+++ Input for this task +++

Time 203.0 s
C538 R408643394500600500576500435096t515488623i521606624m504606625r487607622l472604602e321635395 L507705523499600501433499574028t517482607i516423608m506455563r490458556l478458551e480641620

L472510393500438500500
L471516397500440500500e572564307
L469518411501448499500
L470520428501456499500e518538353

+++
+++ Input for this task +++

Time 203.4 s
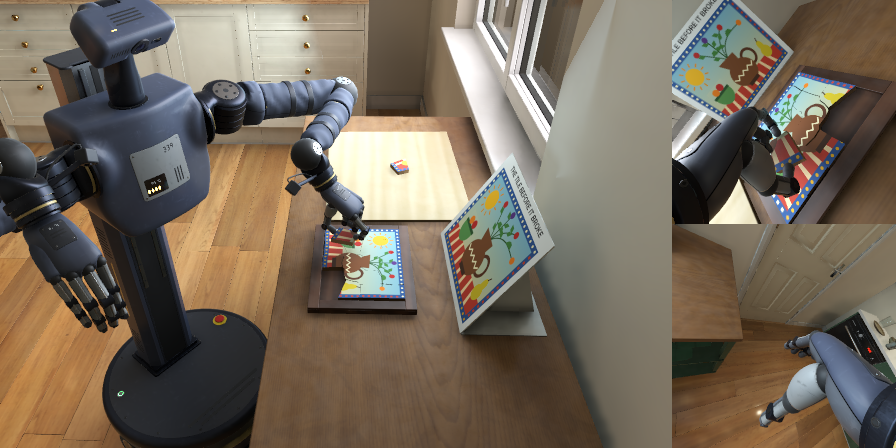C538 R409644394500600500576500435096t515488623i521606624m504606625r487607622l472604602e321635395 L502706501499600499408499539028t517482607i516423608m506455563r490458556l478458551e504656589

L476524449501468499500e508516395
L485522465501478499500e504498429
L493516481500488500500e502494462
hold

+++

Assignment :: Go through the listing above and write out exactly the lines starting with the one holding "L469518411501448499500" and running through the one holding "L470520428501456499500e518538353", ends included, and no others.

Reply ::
L469518411501448499500
L470520428501456499500e518538353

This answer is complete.